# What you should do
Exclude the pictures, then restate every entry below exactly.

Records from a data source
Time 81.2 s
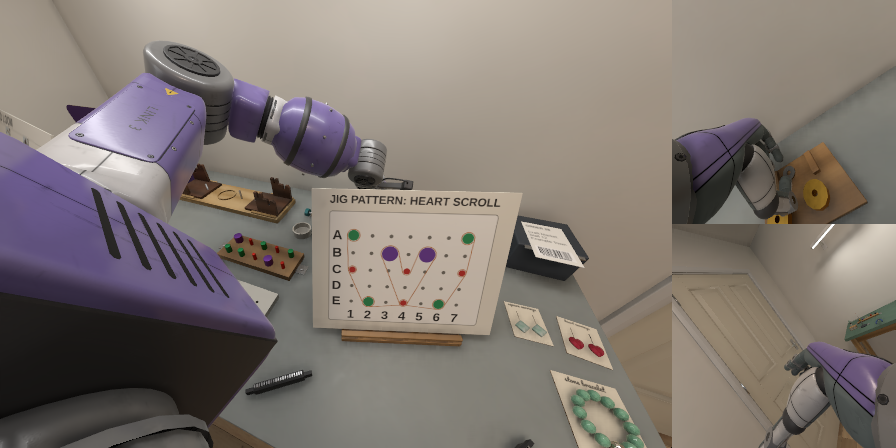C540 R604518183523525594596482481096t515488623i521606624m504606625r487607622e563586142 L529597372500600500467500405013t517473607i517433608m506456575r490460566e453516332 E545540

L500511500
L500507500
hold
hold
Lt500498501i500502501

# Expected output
Time 81.2 s
C540 R604518183523525594596482481096t515488623i521606624m504606625r487607622e563586142 L529597372500600500467500405013t517473607i517433608m506456575r490460566e453516332 E545540

L500511500
L500507500
hold
hold
Lt500498501i500502501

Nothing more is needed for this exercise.